Here’s a photo I took of it this afternoon, once I had all the plants and stuff in (click, as always, to enlarge):


There are about two dozen plastic plants in there, but I tried to get it as close to natural-ish as I could (I’m done with the little plastic castle look). I bought the smaller black rocks, but those bigger round rocks I collected from the edge of the Potomac river flood plain near Crystal City (after testing and discarding a couple others after they proved to jack up the pH of the water too much). Anyway, I like the look, the fish like the hiding places, and it’s as close to the “planted” look I’m going to get with one 20w bulb.
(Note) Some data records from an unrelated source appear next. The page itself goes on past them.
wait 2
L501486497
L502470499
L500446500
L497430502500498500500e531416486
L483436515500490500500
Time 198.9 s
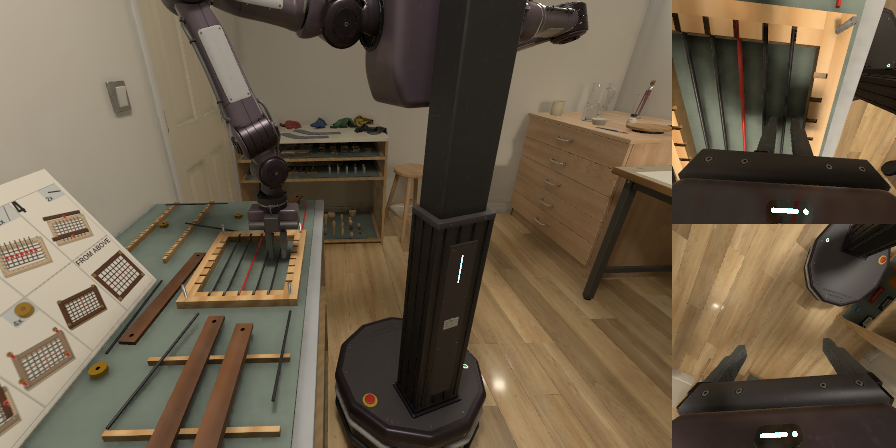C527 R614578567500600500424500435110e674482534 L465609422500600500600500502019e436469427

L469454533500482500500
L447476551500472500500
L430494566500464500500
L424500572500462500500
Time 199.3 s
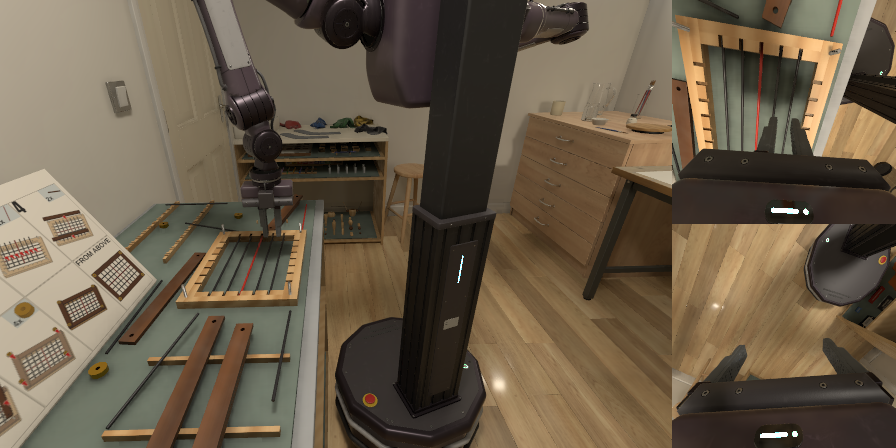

As I said, there are only six fish in there now, but I managed catch three of them, representing both species, in one shot here; the cories are cavorting, as a cherry barb looks on disapprovingly:


In case anybody is actually interested, I put some more pictures over in the photo gallery in the pets section. There are a couple of cories there begging for the LoLcat treatment, but I can’t think of anything good.